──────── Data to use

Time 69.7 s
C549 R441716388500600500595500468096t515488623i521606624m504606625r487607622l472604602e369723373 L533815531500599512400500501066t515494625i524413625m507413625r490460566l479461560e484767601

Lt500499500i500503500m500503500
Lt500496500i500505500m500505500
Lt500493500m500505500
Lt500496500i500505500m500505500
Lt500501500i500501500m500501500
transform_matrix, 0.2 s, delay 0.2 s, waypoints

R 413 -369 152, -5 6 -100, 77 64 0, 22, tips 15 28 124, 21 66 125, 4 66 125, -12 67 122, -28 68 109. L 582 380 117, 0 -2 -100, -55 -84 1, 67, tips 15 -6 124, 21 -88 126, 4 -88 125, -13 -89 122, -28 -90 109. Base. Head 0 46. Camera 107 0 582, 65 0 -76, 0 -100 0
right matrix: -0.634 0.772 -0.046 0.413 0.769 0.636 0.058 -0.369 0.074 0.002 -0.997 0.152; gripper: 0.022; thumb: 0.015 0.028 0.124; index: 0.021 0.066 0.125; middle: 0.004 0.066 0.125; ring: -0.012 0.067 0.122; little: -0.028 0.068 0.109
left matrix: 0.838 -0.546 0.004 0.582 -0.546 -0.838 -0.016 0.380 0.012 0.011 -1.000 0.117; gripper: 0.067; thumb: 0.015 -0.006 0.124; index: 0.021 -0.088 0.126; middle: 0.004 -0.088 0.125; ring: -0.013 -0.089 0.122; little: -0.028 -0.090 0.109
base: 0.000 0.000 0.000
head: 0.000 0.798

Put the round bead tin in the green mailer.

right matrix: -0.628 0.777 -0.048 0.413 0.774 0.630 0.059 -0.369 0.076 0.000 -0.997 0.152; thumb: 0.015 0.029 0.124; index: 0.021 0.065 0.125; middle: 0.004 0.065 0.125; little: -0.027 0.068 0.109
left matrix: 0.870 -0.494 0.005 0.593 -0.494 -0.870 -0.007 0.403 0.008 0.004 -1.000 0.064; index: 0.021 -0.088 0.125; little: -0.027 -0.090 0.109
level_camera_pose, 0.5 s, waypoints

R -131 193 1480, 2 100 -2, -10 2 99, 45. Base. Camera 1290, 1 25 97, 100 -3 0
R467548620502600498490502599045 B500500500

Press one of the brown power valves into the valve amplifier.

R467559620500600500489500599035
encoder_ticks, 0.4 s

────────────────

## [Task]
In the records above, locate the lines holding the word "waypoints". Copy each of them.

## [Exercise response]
transform_matrix, 0.2 s, delay 0.2 s, waypoints
level_camera_pose, 0.5 s, waypoints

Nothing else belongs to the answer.